Monday, March 7, 2011

Put merchants of death out of business

Over the past few years I have developed an unhealthy obsession with the arms industry. Just as I tend to become transfixed in art galleries, the images of precision-guided missiles in “defence” magazines can leave me with a pleasantly blank sensation. That’s when I have to shake myself and recall that these photogenic instruments were designed for the sole purpose of ending human life.

The promotional copy pumped out by weapons manufacturers renders satire redundant. In February, Belgium’s FN Herstal displayed some of its shiny new assault pistols and submachine guns at the IDEX arms fair in Abu Dhabi. An explanatory note told us that the Li├Ęge-based firm “contributes to maintain and restore international peace and security”.

One day after the exhibition opened, a video appeared on YouTube. It showed a Libyan civilian clasping one of the “special” weapons held by forces under Muammar Gaddafi’s control. Branded an FN-303, the weapon was made by the aforementioned Herstal, as part of its contribution to international peace and security. About 2,000 such weapons were authorised for export to Libya by the Walloon regional government in June 2009. This is by no means the first time that Herstal has profited from grubby deals. Automatic rifles made by the company were found in eastern Congo in 2005, indicating they were used in a war that left nearly 400,000 people dead over the previous two years.

In a prescient report published in November last, the Dutch Campaign Against the Arms Trade cited Libya as one of the clearest cases where EU governments attach greater importance to “export promotion” than to ethical considerations when licensing the arms trade. When Gaddafi was the West’s favourite bogeyman in the mid-1980s, the European Community imposed an arms embargo on Libya. But as soon as it was lifted in 2004, arms exporters scrambled to do business with their new buddies. The British trade association Defence Manufacturers Association rhapsodised in 2005 about how Libya was a “relatively sophisticated customer with a political will to procure equipment”. The “relatively sophisticated” Gaddafi could be persuaded to be anything: one British deal to supply an elite brigade in Libya’s army was worth €100 million.

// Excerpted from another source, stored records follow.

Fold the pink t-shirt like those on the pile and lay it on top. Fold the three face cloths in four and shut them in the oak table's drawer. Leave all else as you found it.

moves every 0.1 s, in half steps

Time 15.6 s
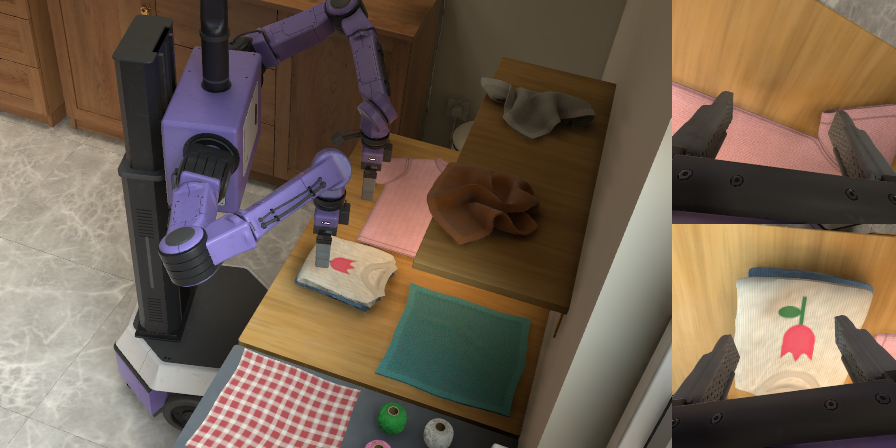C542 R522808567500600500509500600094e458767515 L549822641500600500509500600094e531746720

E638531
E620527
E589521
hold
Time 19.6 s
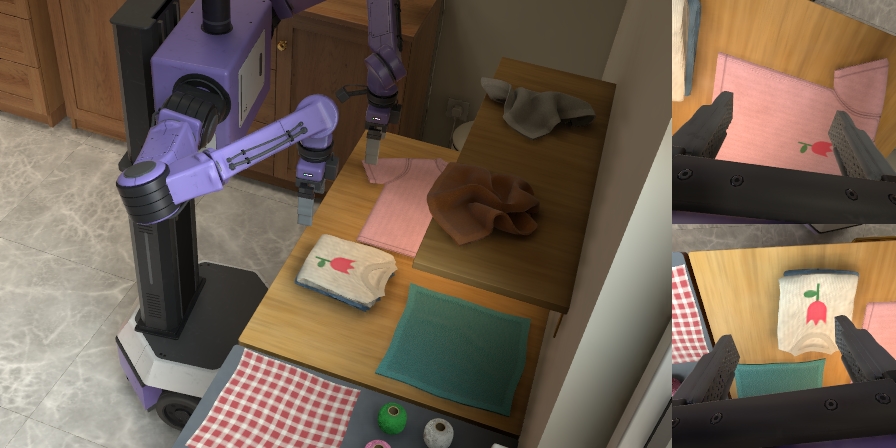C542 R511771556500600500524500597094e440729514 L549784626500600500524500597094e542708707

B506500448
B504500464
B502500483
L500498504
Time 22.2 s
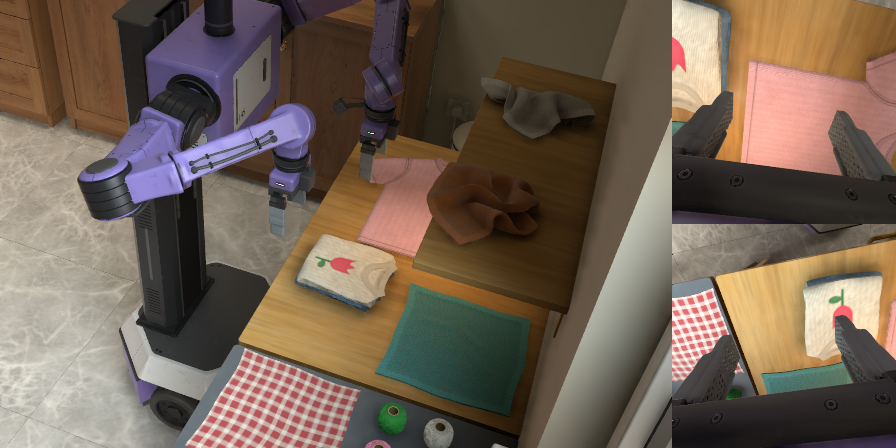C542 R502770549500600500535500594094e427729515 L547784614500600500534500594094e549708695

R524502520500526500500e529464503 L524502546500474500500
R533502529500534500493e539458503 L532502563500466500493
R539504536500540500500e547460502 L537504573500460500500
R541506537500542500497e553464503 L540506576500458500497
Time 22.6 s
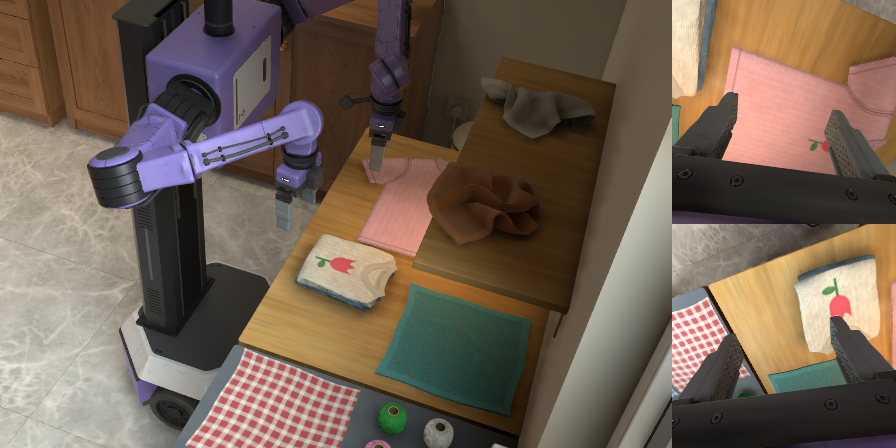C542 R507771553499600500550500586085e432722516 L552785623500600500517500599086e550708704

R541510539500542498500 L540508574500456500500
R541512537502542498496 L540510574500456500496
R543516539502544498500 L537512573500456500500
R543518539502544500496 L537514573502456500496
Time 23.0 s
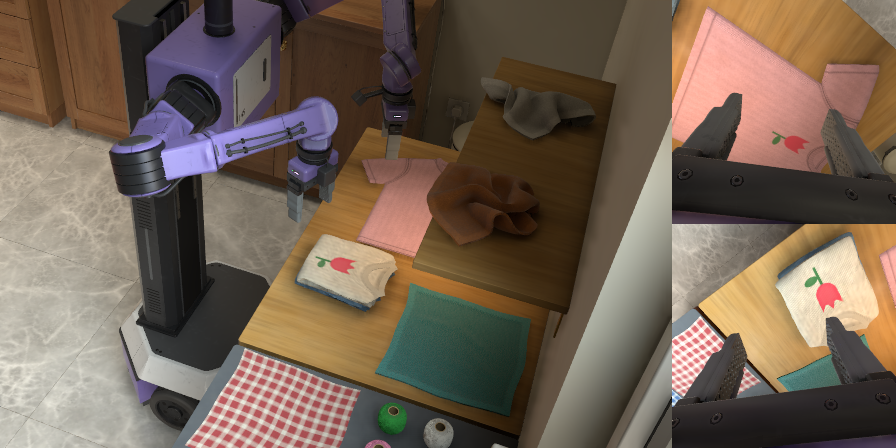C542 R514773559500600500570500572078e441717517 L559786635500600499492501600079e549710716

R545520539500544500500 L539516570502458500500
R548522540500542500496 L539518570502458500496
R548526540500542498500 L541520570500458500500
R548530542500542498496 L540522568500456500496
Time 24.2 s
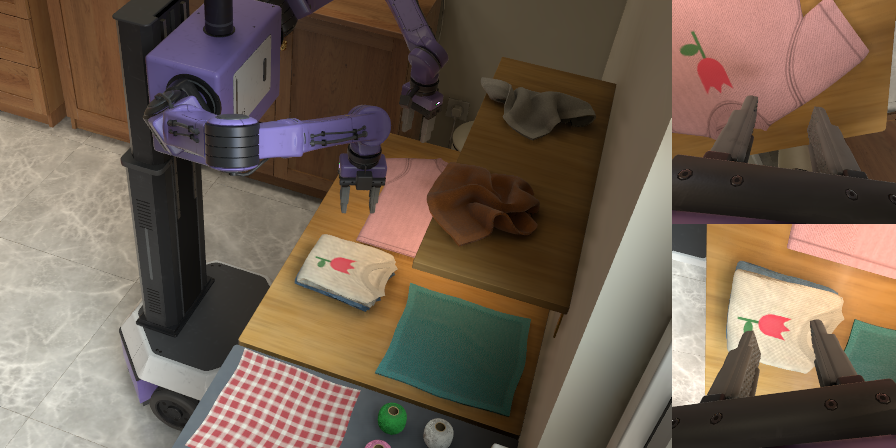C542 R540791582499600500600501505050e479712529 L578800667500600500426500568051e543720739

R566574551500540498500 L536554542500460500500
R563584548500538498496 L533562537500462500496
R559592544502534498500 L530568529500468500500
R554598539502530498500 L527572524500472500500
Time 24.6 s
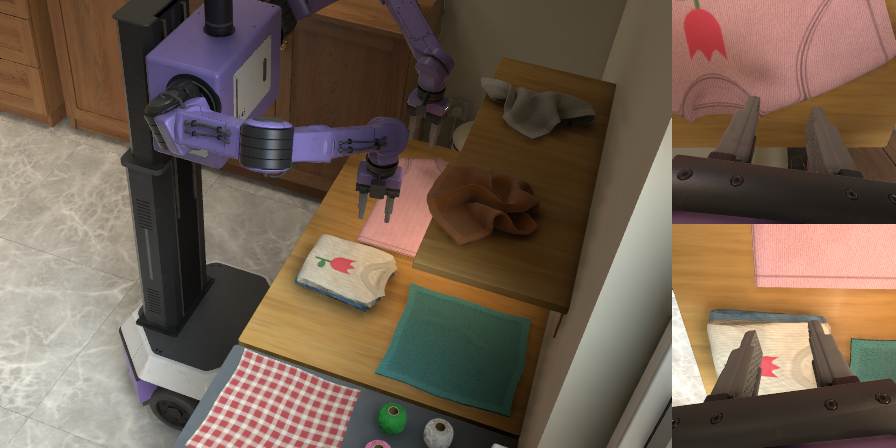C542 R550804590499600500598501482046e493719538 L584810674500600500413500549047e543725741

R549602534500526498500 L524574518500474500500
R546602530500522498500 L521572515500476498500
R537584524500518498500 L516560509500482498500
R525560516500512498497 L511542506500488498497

Since 1998, the EU’s governments have been committed to observing a “code of conduct” on arms exports. Made legally binding a decade later, it requires that weapons are not sold to countries where they are likely to be used for internal repression or to exacerbate regional tensions. Like more than a few policy documents, it looks great on paper and is routinely violated in practice.

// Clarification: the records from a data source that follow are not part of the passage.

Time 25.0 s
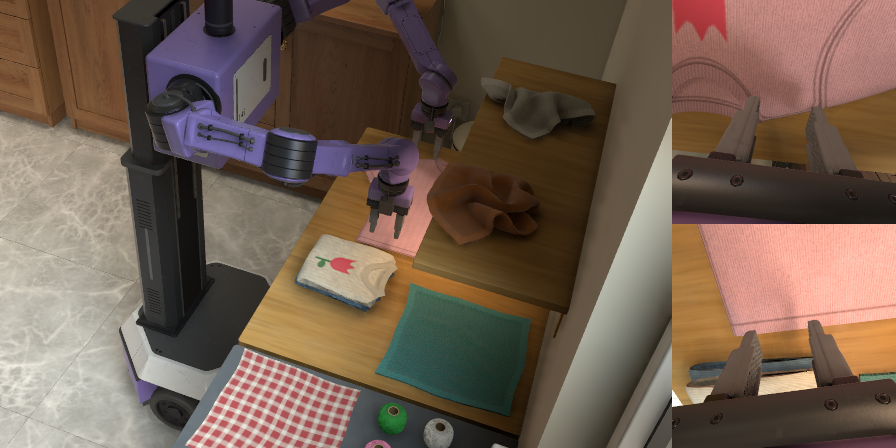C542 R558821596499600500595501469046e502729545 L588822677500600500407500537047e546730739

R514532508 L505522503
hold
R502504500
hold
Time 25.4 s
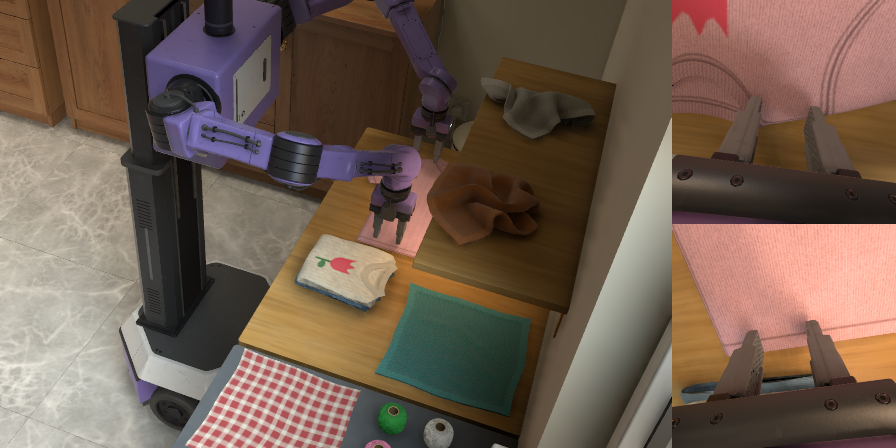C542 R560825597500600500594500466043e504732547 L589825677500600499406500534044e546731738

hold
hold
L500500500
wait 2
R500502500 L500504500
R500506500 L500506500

It is not difficult to see why. Data published by the Stockholm International Peace Research Institute found that the arms trade has been largely cushioned from the global recession. In 2009, the volume of sales for the world’s top 100 arms companies amounted to $401 billion, a rise of almost $15 billion over the preceding year. One-third of these companies have their headquarters in Western Europe; they include BAE, EADS, Finmeccanica and Thales.

With their deep pockets, the representatives of these companies have no problem twisting arms in the Brussels bureaucracy and in national capitals of EU countries. Due to their diligent schmoozing, support for the arms industry is being treated as an enterprise promotion dossier in the nominally civilian European Commission. The EU’s multi-annual “framework programme” for scientific research has also been partly hijacked by the arms industry. A little-noticed study completed at the European Parliament’s request in 2010 decried a clash of interests: the same arms companies that persuaded the EU authorities to allocate science grants for “security research” after the 11 September 2001 attacks have been the biggest recipients of those same grants. Out of a sample of 91 projects with a total value of €443 million analysed for that study, the French firm Thales bagged well over half (€254 million) of the cash on offer.

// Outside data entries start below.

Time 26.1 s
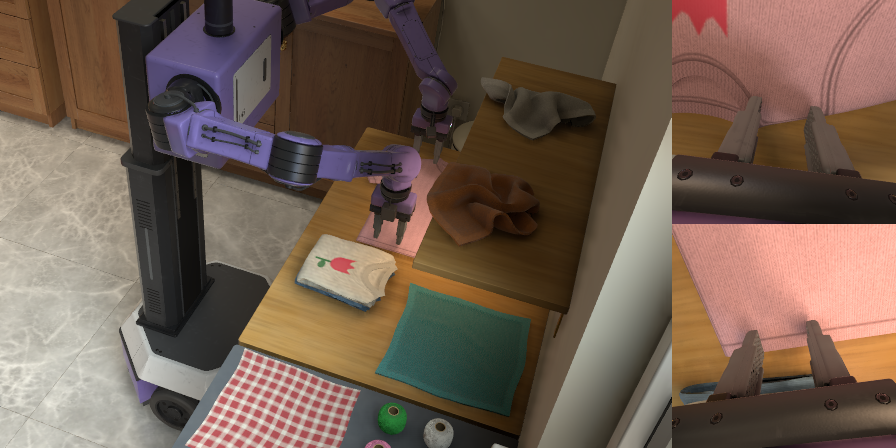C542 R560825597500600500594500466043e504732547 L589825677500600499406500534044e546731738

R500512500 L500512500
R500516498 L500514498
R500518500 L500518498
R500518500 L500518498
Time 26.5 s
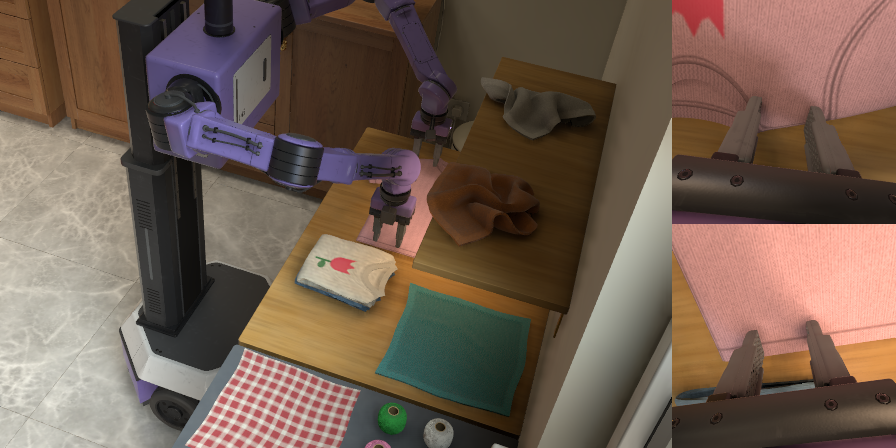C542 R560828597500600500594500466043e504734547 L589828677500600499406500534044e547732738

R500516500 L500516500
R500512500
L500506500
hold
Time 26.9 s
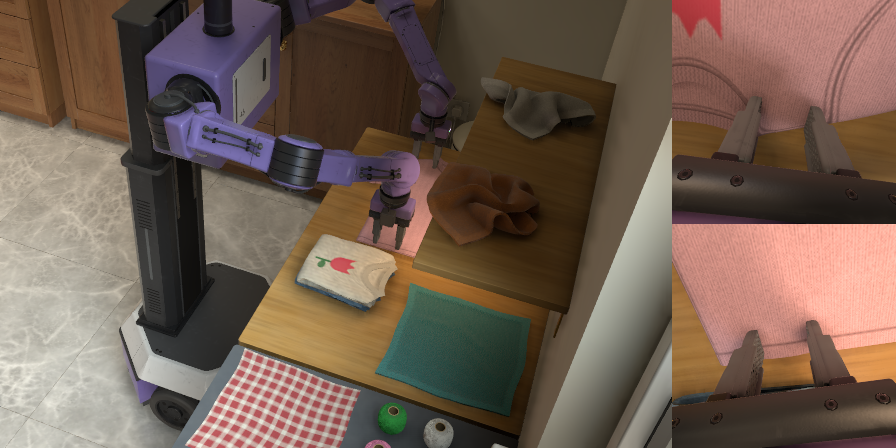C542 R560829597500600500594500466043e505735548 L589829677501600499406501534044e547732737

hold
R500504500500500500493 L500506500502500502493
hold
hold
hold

Top-level politicians often double up as salespeople for the arms industry. Catherine Ashton, the EU’s foreign policy chief, is pushing for the arms embargo slapped on China after the Tiananmen Square massacre to be scrapped on the grounds that relations with Beijing need to be nurtured for strategic reasons. Proving that she suffers from the same lack of scruples as other top players in New Labour, she is more concerned with drumming up business for the arms industry than in China’s oppression of Uighurs in Xinjiang or Buddhists in Tibet. Proving, too, that mollycoddling the arms industry transcends party lines in British politics, David Cameron toured the Persian Gulf last month with a few of his country’s leading arms traders. Critics of the trade are “completely at odds with reality”, the prime minister thundered.

It is right that a fresh ban on weapons sales to Libya has now been introduced. But we know that such bans can be lifted on the flimsiest of pretexts. The EU officially stopped selling weapons to Uzbekistan after its troops mowed down peaceful protesters at Andizhan in 2005. Four years later, the embargo was removed because the Uzbek authorities were deemed useful allies for NATO’s imperial war in Afghanistan.

At the United Nations, a July 2012 deadline has been set for a global treaty to regulate the arms trade. As weapons-sellers are so powerful, there is only one way to combat them: by massive public pressure. Everything must be done to put merchants of death out of business.